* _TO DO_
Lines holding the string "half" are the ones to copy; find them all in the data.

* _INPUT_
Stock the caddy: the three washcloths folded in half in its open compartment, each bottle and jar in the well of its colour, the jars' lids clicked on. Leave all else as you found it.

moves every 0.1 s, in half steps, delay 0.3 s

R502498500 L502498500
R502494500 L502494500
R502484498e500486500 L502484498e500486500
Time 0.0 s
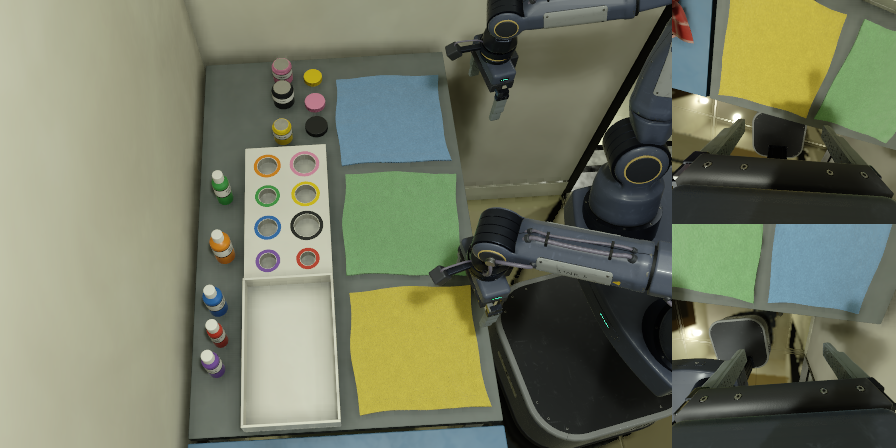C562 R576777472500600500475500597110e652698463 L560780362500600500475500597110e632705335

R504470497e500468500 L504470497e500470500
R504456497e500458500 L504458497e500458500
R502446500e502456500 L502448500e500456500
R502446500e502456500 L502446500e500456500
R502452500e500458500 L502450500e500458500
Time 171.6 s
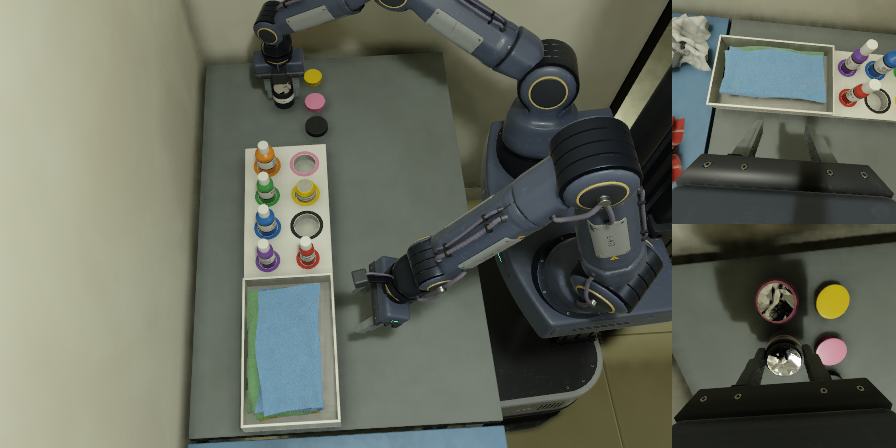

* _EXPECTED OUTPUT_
Stock the caddy: the three washcloths folded in half in its open compartment, each bottle and jar in the well of its colour, the jars' lids clicked on. Leave all else as you found it.
moves every 0.1 s, in half steps, delay 0.3 s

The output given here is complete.